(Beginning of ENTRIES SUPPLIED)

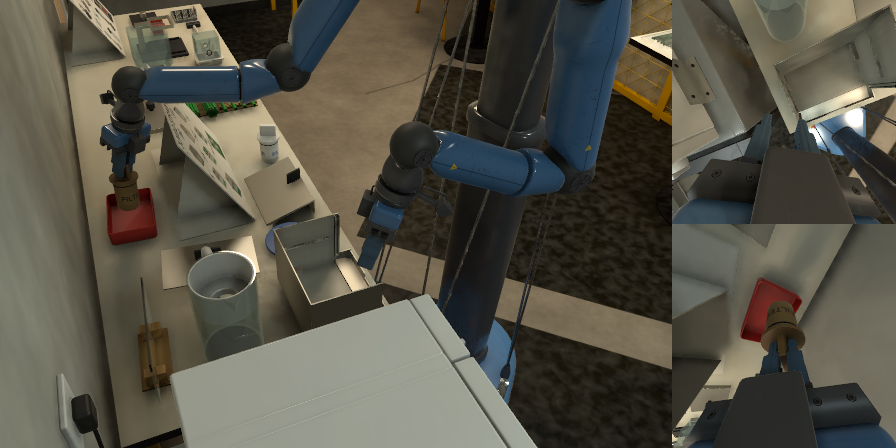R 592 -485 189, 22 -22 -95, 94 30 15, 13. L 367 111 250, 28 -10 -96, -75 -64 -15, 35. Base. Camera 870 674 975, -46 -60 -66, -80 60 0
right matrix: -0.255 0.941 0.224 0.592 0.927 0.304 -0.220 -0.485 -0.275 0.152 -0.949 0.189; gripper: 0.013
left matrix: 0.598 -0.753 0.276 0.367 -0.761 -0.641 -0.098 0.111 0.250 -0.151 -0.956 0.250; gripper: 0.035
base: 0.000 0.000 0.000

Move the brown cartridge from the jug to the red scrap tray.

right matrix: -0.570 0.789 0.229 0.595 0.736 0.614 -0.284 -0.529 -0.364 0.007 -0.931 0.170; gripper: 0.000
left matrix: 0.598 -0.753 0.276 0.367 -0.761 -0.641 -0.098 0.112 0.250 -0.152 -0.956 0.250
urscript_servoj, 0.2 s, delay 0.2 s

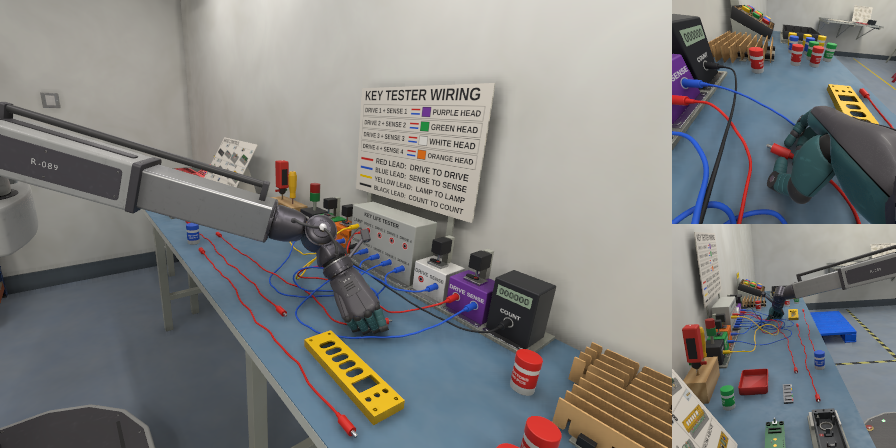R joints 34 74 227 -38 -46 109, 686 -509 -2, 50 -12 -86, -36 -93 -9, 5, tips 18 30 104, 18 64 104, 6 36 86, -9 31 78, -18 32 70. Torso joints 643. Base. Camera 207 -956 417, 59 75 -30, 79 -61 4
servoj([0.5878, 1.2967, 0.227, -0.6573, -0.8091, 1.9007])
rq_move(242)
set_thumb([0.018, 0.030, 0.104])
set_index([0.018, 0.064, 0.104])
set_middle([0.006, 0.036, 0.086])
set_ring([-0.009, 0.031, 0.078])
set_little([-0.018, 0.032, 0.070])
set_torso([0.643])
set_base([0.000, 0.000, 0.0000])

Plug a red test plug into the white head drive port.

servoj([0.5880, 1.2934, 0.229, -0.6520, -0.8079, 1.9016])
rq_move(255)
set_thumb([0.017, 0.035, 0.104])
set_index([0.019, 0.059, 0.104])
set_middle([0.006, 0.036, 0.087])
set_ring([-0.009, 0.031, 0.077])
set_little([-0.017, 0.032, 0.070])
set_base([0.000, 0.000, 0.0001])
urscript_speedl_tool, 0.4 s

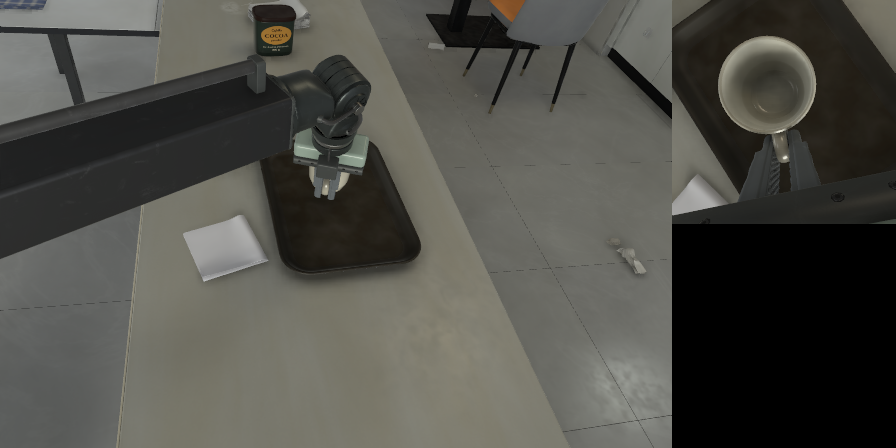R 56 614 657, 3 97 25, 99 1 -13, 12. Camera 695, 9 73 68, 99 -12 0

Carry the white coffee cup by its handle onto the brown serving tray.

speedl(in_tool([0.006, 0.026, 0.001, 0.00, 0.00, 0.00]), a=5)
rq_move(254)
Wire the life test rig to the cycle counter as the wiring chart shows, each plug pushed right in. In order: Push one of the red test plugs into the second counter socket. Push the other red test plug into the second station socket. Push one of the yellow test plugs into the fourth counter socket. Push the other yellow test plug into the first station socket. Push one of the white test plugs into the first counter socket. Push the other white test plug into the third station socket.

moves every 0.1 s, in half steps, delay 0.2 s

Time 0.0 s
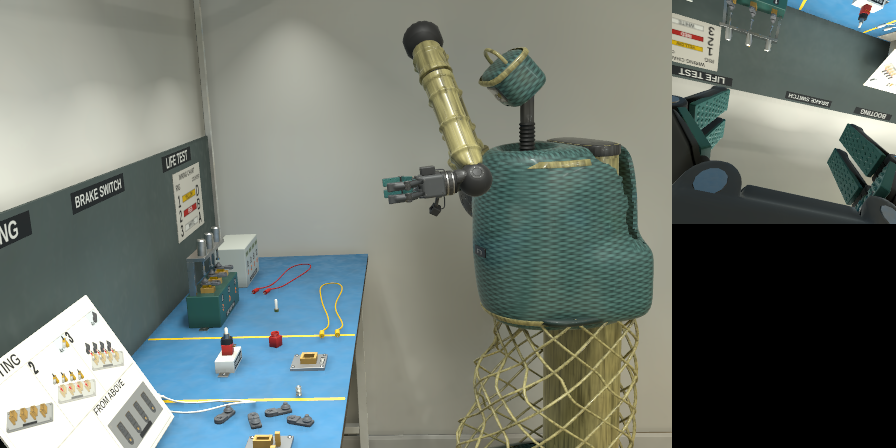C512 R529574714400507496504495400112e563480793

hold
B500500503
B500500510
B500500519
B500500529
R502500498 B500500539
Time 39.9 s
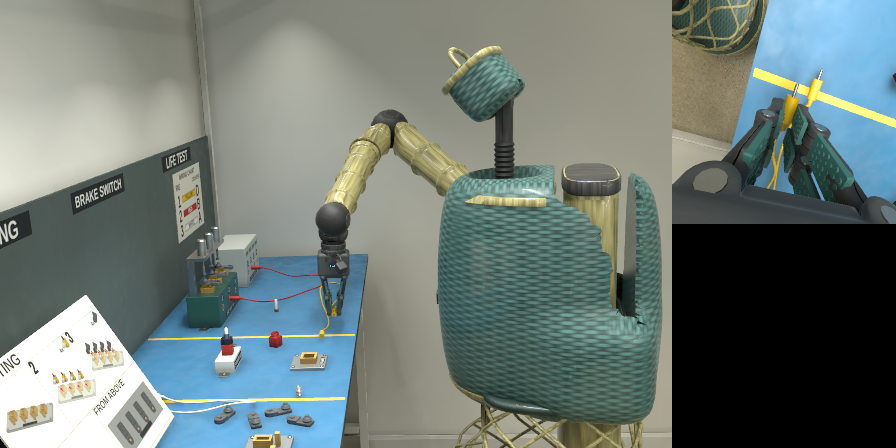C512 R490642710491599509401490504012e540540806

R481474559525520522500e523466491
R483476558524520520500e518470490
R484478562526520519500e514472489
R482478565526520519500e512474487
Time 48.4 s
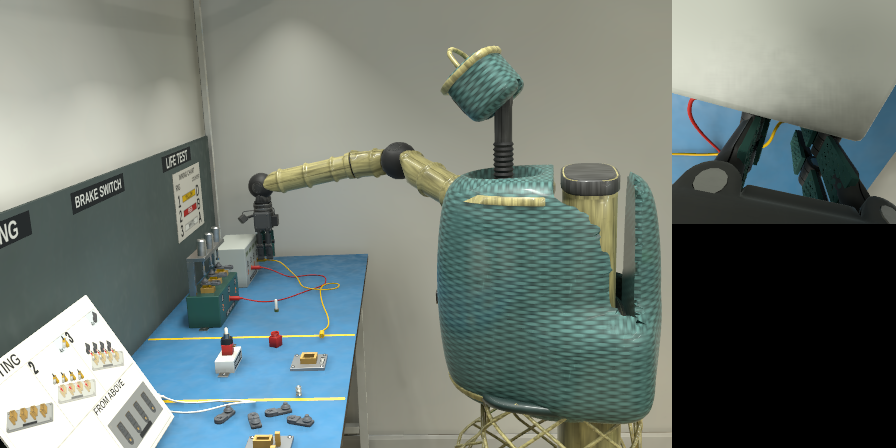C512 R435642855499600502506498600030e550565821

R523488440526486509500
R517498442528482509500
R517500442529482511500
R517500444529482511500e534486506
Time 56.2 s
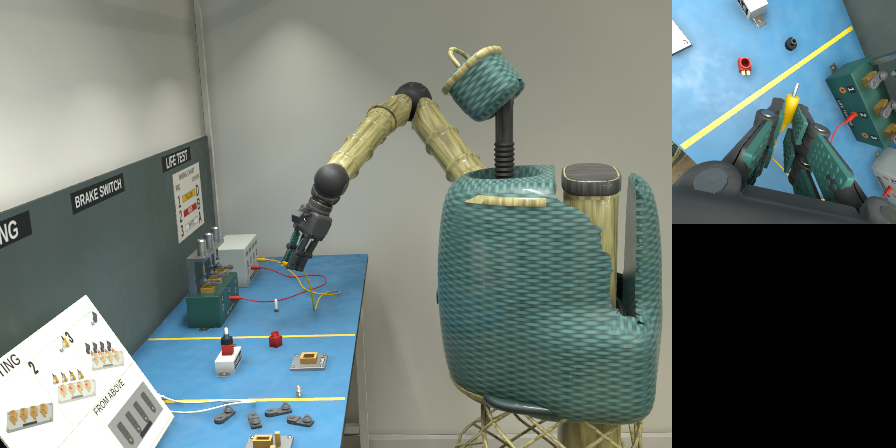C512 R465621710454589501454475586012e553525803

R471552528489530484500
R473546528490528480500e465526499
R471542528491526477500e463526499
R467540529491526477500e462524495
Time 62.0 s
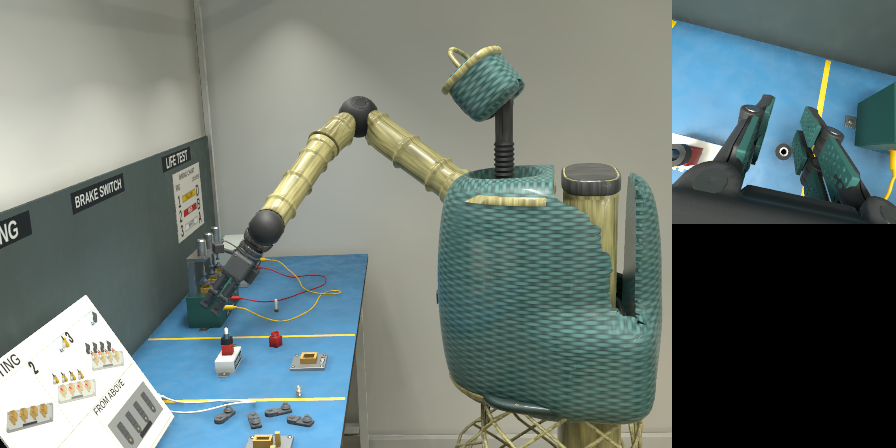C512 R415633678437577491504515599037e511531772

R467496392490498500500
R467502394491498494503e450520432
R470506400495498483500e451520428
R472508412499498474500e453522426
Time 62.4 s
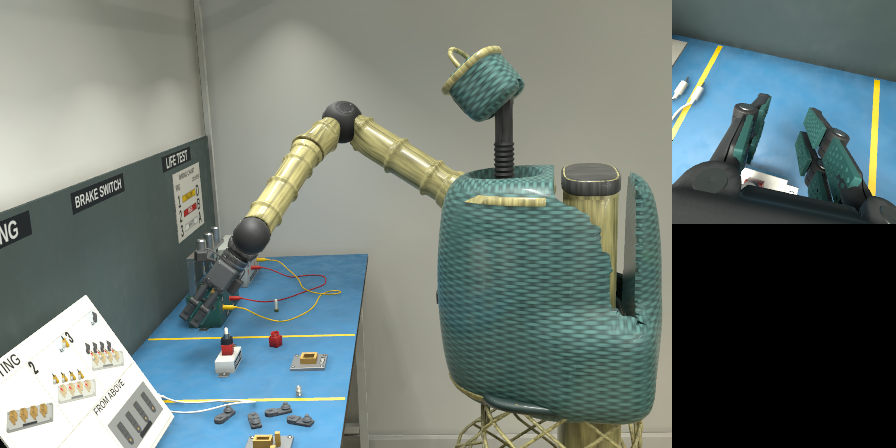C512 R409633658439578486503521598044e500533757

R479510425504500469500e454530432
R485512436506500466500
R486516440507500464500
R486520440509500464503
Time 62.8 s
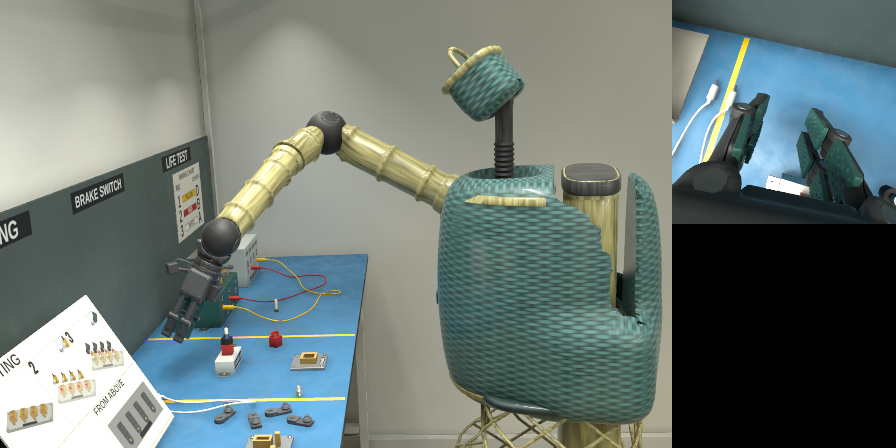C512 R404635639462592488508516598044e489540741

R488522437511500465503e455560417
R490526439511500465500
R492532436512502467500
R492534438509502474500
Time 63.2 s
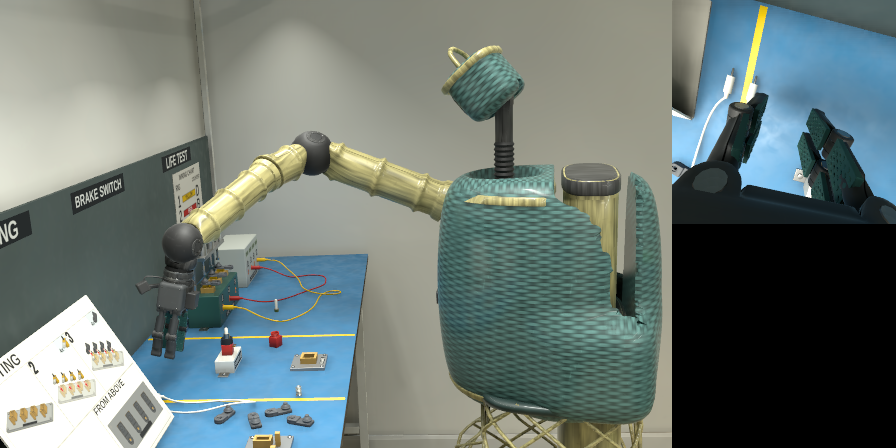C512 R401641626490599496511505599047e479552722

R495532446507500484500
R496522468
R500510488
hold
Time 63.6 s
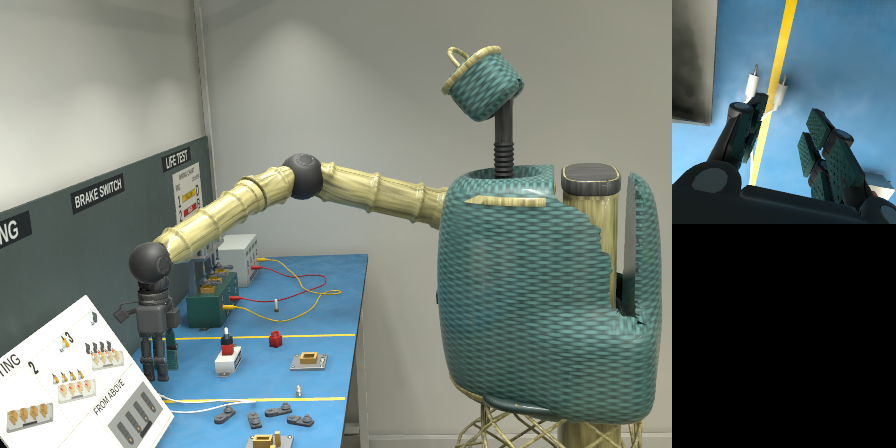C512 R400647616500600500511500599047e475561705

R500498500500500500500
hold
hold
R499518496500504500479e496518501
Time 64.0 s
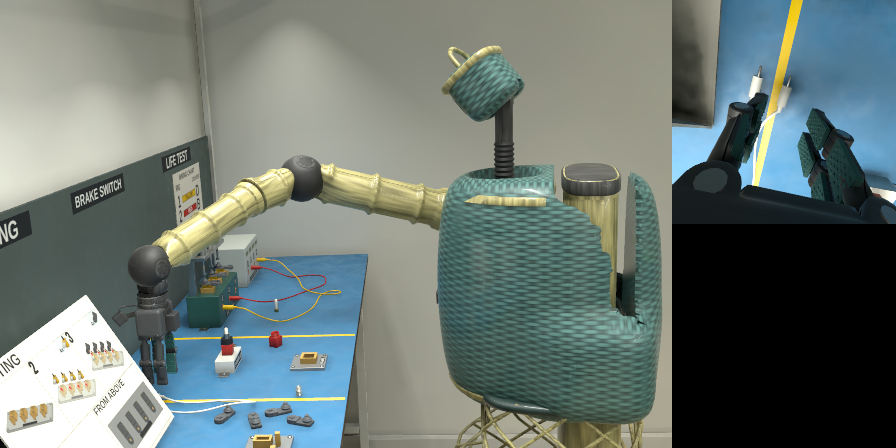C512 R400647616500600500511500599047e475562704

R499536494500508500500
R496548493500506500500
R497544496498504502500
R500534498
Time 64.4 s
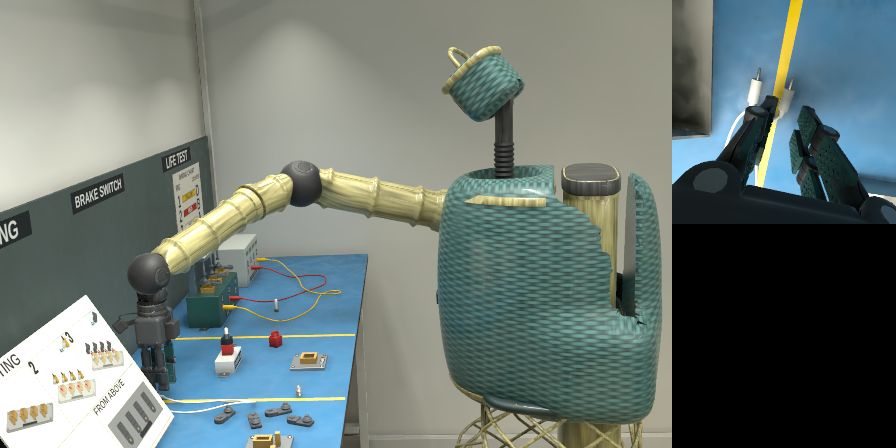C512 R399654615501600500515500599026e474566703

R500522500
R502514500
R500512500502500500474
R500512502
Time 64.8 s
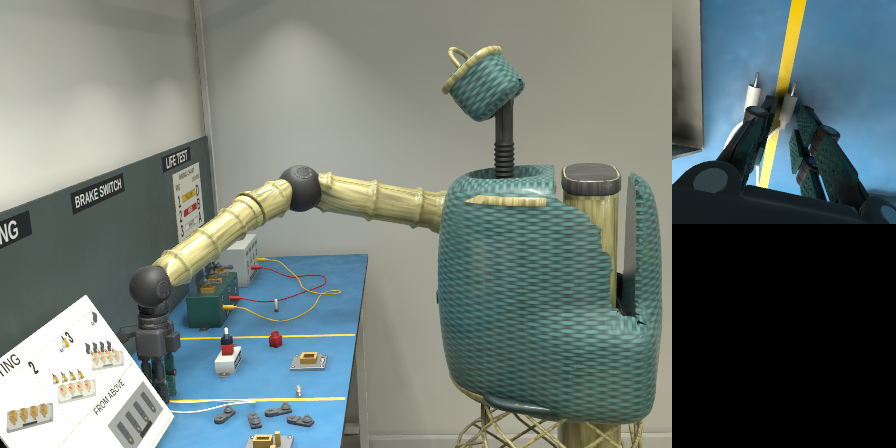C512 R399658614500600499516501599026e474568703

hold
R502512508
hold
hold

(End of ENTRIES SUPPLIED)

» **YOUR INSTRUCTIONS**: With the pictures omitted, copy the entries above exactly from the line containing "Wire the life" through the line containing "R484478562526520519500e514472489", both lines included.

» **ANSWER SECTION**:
Wire the life test rig to the cycle counter as the wiring chart shows, each plug pushed right in. In order: Push one of the red test plugs into the second counter socket. Push the other red test plug into the second station socket. Push one of the yellow test plugs into the fourth counter socket. Push the other yellow test plug into the first station socket. Push one of the white test plugs into the first counter socket. Push the other white test plug into the third station socket.

moves every 0.1 s, in half steps, delay 0.2 s

Time 0.0 s
C512 R529574714400507496504495400112e563480793

hold
B500500503
B500500510
B500500519
B500500529
R502500498 B500500539
Time 39.9 s
C512 R490642710491599509401490504012e540540806

R481474559525520522500e523466491
R483476558524520520500e518470490
R484478562526520519500e514472489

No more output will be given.